Урядник, по приказанию станового, тотчас же вошел в полутемные сенцы и, погодя немного, заявил, что нашел мешочек сухарей, весом около полупуда, столько же овсяной крупы да пяток яиц. Все эти убогие приношения немедленно вынесли из сенец и, как трофеи, разложили на прогалине.

— И только? — не без удивления спросил становой, выразительно приподняв брови.

— Так точно, ваше благородие! — отозвался урядник.

— Гм! Странно… — проворчал становой, в недоумении переглянувшись со старшиной.

— Да! Не велико богатство… позариться не на что! — промолвил тот, усмехнувшись.

Очевидно, власти рассчитывали найти в «келье» чуть не целый клад и ошиблись…

— Ну, ладно!
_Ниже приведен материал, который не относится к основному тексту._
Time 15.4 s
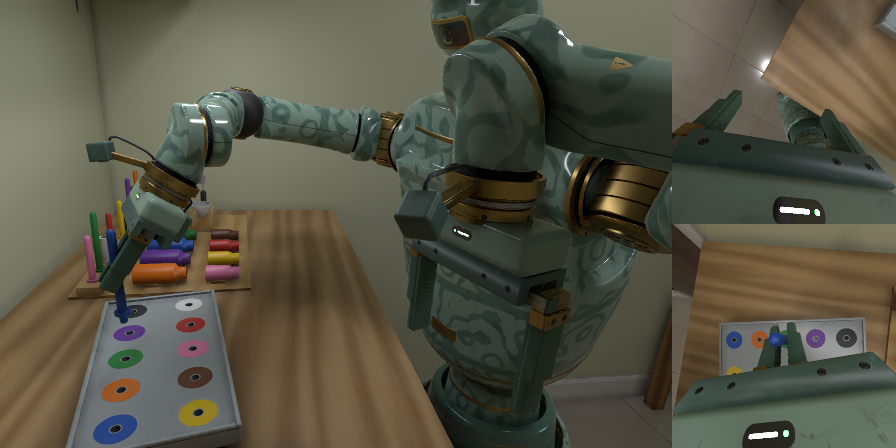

Выноси теперь свое добро — да живее! Копаться нам некогда… — крикнул Прохорову становой, посмотрев на свои карманные часы.

Часовая стрелка уже показывала VII.

Прохоров, не говоря ни слова, вынес из хаты книгу в старинном порыжевшем переплете, надел шапку, сапоги, набросил на плечи армяк, а один из понятых взялся нести его овчинный тулуп.
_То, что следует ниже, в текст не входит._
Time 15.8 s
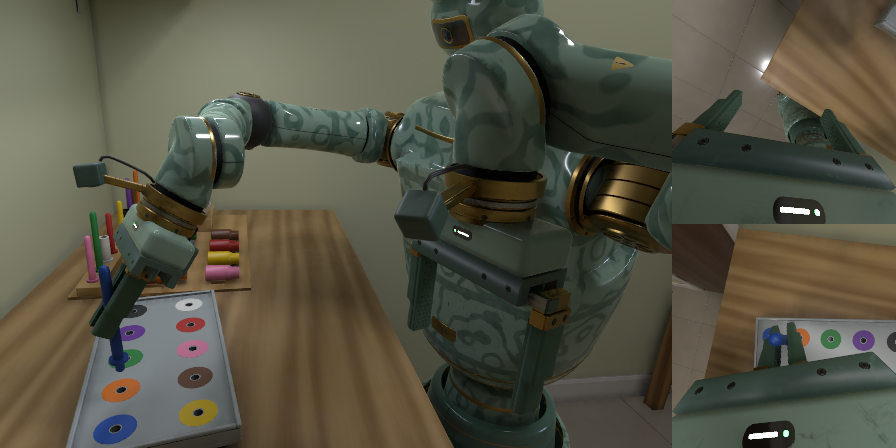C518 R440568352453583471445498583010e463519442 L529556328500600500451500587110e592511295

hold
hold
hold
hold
— Что за книга? Покажи! — обратился становой к Прохорову.

Тот молча подал ему книгу. Оказалось — Евангелие. Становой слегка перелистал его и отдал Прохорову.

— Все вынес? Больше ничего нет? — спросил становой.

— Нет ничего! — сказал старик.

— Теперь запалим келью! — начал старшина. — Поторапливаться надо…

— За что этак, братцы!.. Кому же я помешал-то здесь? — горячо заговорил старик.

— Да и то… — проговорил один из понятых. — Ведь он — не убивец, не вор-грабитель… Что уж его оченно…

— Молчи, молчи ты! — с угрожающим видом крикнул урядник, потряхивая своим тесаком.

Становой, с явным беспокойством, исподтишка осматривался по сторонам. Понятые переговаривались о чем-то между собой и тоже, по-видимому, волновались. Старшина открякнулся, встал с бревна и поспешил на выручку.